In 1848, a large group of people in what is now Georgetown, requested that the Texas Legislature form a new county. Lawmakers in Austin chose to honor their true friend and patriot by naming the new county Williamson County. In their decision recorded by historian Noah Smithwick, they said, “to Judge Williamson nature had indeed been lavish of her mental gifts, but as if repenting of her prodigality in that line, she later afflicted him with a grievous physical burden; his right leg being drawn up at a right angle at the knee, necessitating the substitution of a wooden leg, which circumstances gave rise to the name by which he was familiarly known, ‘Three-Legged-Willie.’ He could leave a court room over which he had just presided with all the grace and dignity of a lord chief justice, and within an hour be patting Juba for some nibble footed scapegrace to dance."

One last story, about a truly amazing man. Robert loved to attend worship in outdoor church camp-meetings. On one occasion during a severe drought, he was called upon to lead in prayer for a break in the weather. It is said that he prayed with these words: “Lord, we have met today to pray for rain. Lord thou knowest how much we need rain for man and beast. We need copious rains, real copious rains: root-soakers, gully-washers. Lord we ask thee not to send us little sun-showers that will make our corn produce nubbins that all hell couldn’t shuck.” Apparently this prayer produced hearty amen’s from the shocked congregation.

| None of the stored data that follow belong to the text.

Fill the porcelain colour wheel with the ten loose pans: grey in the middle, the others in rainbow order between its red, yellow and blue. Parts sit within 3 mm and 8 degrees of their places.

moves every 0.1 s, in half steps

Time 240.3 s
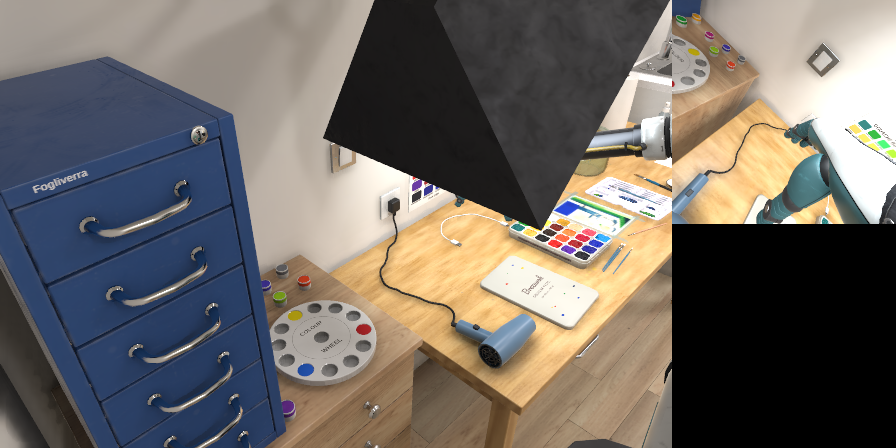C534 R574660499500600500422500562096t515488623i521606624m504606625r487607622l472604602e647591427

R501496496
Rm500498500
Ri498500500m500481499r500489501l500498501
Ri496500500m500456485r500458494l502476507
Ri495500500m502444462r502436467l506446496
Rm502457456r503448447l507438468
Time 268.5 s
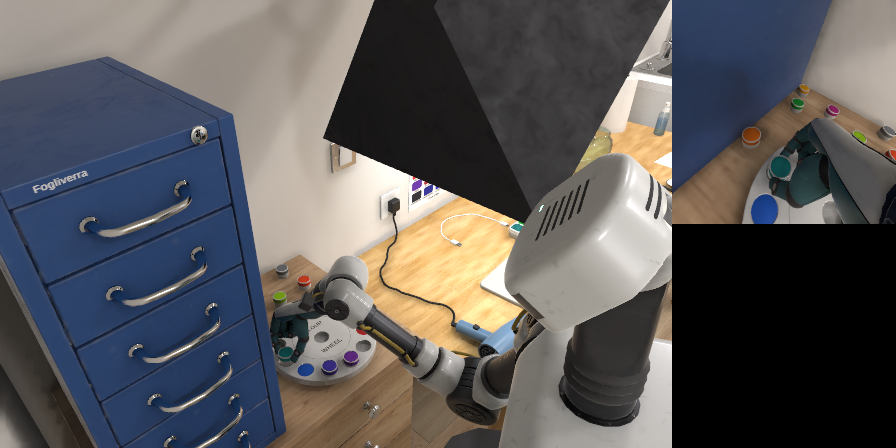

Have you heard the old saying, “It takes all kinds to make the world go around?” If God could use a burning bush (Exodus 3), or a stick (Numbers 17), or a donkey (Numbers 22), or a floating ax-head (2 Kings 6), or wet dirt (John 9) to bring about His purposes, Three-legged Willie was a prime candidate, too. That means that you and I can be used by God for great things!

2 Corinthians 12:9 NIV - "My grace is sufficient for you, for my power is made perfect in weakness." Therefore, I will boast all the more gladly about my weaknesses, so that Christ's power may rest on me.”